Who’d have thought it would take more time, training and money to be licensed as a hair stylist, interior designer or barber than it does to become an emergency medical technician ready to save people’s lives in an emergency? Yet in California, Utah and every state across the nation, legal absurdities like this have become the new normal, as occupational licensing requirements (essentially government permission slips required to do your job) have become mandated in more fields than ever before.
Their spread has made it increasingly difficult for workers — especially lower-income Americans — to start their careers or take new jobs in any number of fields, including even those as simple as hair-braiding, upholstery or, yes, even flower arranging.

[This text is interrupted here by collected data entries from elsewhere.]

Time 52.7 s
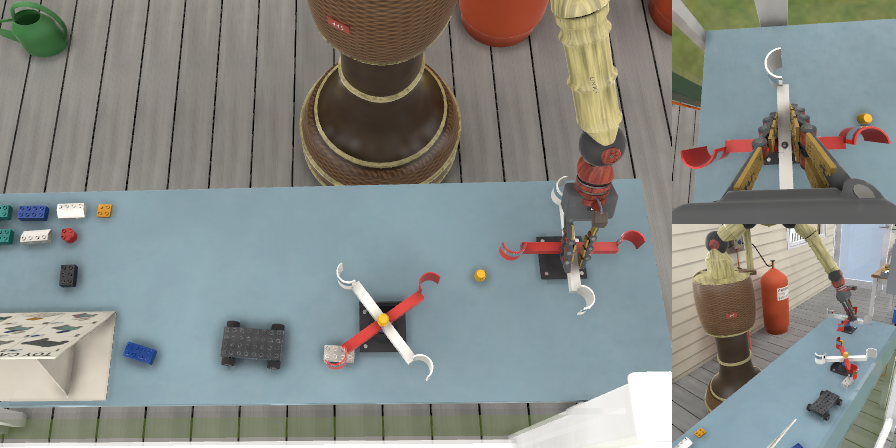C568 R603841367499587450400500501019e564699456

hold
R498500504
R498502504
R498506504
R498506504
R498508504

Americans already face a tough economy, and occupational licensing requirements only make it harder for them to build better lives for themselves and their families.
For jobs with a direct impact on health or public safety, the government has a legitimate role to play in protecting customers from unscrupulous or dangerous actors in the marketplace. But many occupational licensing requirements have little to do with ensuring your safety — and a lot to do with keeping people like you out of work.

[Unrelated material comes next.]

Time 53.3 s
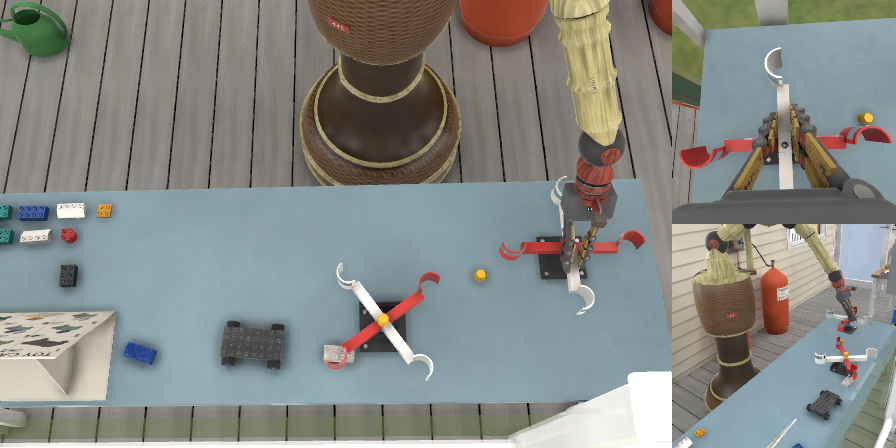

Take California, for example, which requires four years of experience, $400 in fees and an exam in order to be licensed as a landscaper — 52 times the experience it takes to become an EMT. Or look at Utah, where it takes more than twice as much experience to work in a nail salon than it does to deliver medical care in an ambulance. Yet, if occupational licensing laws were really designed to protect public safety, you’d expect the opposite to be true.
Just look at the numbers. In 1950, fewer than 5% of U.S. workers had to be licensed for their jobs. Today, nearly one in three needs a license.
According to research by Institute for Justice, a non-profit law firm, California is the second-most “onerously licensed” state in the country. And Utah isn’t far behind, coming in at number 12. On average, aspiring workers in the ever-increasing number of licensed professions nationwide must pay more than $200 in fees, spend at least nine months in training and pass at least one exam, just to meet their respective states’ education and experience requirements.
Occupational licensing laws erect unnecessary barriers for many, but the effects are especially pronounced for low-income and minority communities. Most low-income workers don’t have the savings or free time to enroll in required training programs, let alone to pay hundreds of dollars in fees just to earn an honest day’s wages. Additionally, a recent study showed that stiffer occupational licensing requirements reduced the number of low-income Americans taking the risk to start their own businesses by as much as 11%, compared to states with simpler requirements.
The effects on our economy are stark. According to one estimate, licensing requirements run amok have cost the U.S. economy as many as 2.85 million jobs and cost consumers an astounding $203 billion a year.
How’d we get in this mess? It’s best to start by how examining how a state decides to license a given profession in the first place.
Usually, a group of workers in a particular field band together and lobby state government set up a requirement. Next, a state licensing board is formed and invariably controlled overwhelmingly by practitioners of that industry. Standards are then adopted, administered and enforced by the board. Anyone who doesn’t meet the industry insiders’ requirements can be shut down on their command.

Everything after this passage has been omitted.